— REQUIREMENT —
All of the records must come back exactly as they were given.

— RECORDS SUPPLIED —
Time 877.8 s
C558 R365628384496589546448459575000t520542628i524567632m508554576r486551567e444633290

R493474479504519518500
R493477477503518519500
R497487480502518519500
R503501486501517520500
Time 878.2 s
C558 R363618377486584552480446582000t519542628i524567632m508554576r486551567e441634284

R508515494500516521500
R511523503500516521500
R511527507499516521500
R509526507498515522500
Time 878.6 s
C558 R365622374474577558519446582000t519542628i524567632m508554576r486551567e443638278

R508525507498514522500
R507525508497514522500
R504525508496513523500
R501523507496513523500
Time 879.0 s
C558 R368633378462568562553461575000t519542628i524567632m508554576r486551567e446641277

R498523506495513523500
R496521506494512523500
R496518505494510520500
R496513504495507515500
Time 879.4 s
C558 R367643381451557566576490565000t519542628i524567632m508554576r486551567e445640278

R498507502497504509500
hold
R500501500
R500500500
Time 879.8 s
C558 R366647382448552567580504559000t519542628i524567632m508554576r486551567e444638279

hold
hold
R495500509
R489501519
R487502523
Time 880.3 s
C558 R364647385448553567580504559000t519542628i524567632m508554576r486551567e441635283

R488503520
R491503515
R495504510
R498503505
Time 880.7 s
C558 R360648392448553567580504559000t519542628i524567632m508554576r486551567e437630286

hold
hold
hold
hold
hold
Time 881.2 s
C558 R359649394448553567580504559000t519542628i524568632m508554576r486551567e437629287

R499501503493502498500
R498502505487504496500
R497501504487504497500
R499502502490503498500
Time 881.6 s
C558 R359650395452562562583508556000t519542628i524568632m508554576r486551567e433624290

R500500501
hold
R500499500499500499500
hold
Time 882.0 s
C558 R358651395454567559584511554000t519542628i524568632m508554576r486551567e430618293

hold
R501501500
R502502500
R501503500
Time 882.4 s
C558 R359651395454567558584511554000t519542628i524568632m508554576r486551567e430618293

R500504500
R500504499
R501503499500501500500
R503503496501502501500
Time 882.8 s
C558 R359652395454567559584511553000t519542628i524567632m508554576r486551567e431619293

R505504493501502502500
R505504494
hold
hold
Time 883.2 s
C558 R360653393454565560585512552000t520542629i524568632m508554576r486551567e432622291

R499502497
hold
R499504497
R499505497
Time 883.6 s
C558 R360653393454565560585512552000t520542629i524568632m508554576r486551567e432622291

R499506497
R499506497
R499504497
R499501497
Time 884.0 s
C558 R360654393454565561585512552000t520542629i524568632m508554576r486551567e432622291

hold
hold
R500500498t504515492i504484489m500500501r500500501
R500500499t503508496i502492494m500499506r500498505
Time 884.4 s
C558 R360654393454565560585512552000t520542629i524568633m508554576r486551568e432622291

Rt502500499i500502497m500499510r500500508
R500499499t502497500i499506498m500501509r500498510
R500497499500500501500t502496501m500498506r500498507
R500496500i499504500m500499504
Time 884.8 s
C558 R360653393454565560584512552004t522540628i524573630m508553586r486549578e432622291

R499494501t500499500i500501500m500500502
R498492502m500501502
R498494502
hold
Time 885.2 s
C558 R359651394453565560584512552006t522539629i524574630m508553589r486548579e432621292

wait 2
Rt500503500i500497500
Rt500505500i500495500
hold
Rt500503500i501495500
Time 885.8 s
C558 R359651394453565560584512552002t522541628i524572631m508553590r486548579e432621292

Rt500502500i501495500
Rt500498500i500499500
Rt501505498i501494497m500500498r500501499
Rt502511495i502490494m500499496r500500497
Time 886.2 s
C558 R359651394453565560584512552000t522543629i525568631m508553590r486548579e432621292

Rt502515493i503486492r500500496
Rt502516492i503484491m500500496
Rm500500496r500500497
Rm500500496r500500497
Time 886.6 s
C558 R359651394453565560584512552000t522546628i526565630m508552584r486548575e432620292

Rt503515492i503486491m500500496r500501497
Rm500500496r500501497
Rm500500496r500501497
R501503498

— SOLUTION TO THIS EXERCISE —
Time 877.8 s
C558 R365628384496589546448459575000t520542628i524567632m508554576r486551567e444633290

R493474479504519518500
R493477477503518519500
R497487480502518519500
R503501486501517520500
Time 878.2 s
C558 R363618377486584552480446582000t519542628i524567632m508554576r486551567e441634284

R508515494500516521500
R511523503500516521500
R511527507499516521500
R509526507498515522500
Time 878.6 s
C558 R365622374474577558519446582000t519542628i524567632m508554576r486551567e443638278

R508525507498514522500
R507525508497514522500
R504525508496513523500
R501523507496513523500
Time 879.0 s
C558 R368633378462568562553461575000t519542628i524567632m508554576r486551567e446641277

R498523506495513523500
R496521506494512523500
R496518505494510520500
R496513504495507515500
Time 879.4 s
C558 R367643381451557566576490565000t519542628i524567632m508554576r486551567e445640278

R498507502497504509500
hold
R500501500
R500500500
Time 879.8 s
C558 R366647382448552567580504559000t519542628i524567632m508554576r486551567e444638279

hold
hold
R495500509
R489501519
R487502523
Time 880.3 s
C558 R364647385448553567580504559000t519542628i524567632m508554576r486551567e441635283

R488503520
R491503515
R495504510
R498503505
Time 880.7 s
C558 R360648392448553567580504559000t519542628i524567632m508554576r486551567e437630286

hold
hold
hold
hold
hold
Time 881.2 s
C558 R359649394448553567580504559000t519542628i524568632m508554576r486551567e437629287

R499501503493502498500
R498502505487504496500
R497501504487504497500
R499502502490503498500
Time 881.6 s
C558 R359650395452562562583508556000t519542628i524568632m508554576r486551567e433624290

R500500501
hold
R500499500499500499500
hold
Time 882.0 s
C558 R358651395454567559584511554000t519542628i524568632m508554576r486551567e430618293

hold
R501501500
R502502500
R501503500
Time 882.4 s
C558 R359651395454567558584511554000t519542628i524568632m508554576r486551567e430618293

R500504500
R500504499
R501503499500501500500
R503503496501502501500
Time 882.8 s
C558 R359652395454567559584511553000t519542628i524567632m508554576r486551567e431619293

R505504493501502502500
R505504494
hold
hold
Time 883.2 s
C558 R360653393454565560585512552000t520542629i524568632m508554576r486551567e432622291

R499502497
hold
R499504497
R499505497
Time 883.6 s
C558 R360653393454565560585512552000t520542629i524568632m508554576r486551567e432622291

R499506497
R499506497
R499504497
R499501497
Time 884.0 s
C558 R360654393454565561585512552000t520542629i524568632m508554576r486551567e432622291

hold
hold
R500500498t504515492i504484489m500500501r500500501
R500500499t503508496i502492494m500499506r500498505
Time 884.4 s
C558 R360654393454565560585512552000t520542629i524568633m508554576r486551568e432622291

Rt502500499i500502497m500499510r500500508
R500499499t502497500i499506498m500501509r500498510
R500497499500500501500t502496501m500498506r500498507
R500496500i499504500m500499504
Time 884.8 s
C558 R360653393454565560584512552004t522540628i524573630m508553586r486549578e432622291

R499494501t500499500i500501500m500500502
R498492502m500501502
R498494502
hold
Time 885.2 s
C558 R359651394453565560584512552006t522539629i524574630m508553589r486548579e432621292

wait 2
Rt500503500i500497500
Rt500505500i500495500
hold
Rt500503500i501495500
Time 885.8 s
C558 R359651394453565560584512552002t522541628i524572631m508553590r486548579e432621292

Rt500502500i501495500
Rt500498500i500499500
Rt501505498i501494497m500500498r500501499
Rt502511495i502490494m500499496r500500497
Time 886.2 s
C558 R359651394453565560584512552000t522543629i525568631m508553590r486548579e432621292

Rt502515493i503486492r500500496
Rt502516492i503484491m500500496
Rm500500496r500500497
Rm500500496r500500497
Time 886.6 s
C558 R359651394453565560584512552000t522546628i526565630m508552584r486548575e432620292

Rt503515492i503486491m500500496r500501497
Rm500500496r500501497
Rm500500496r500501497
R501503498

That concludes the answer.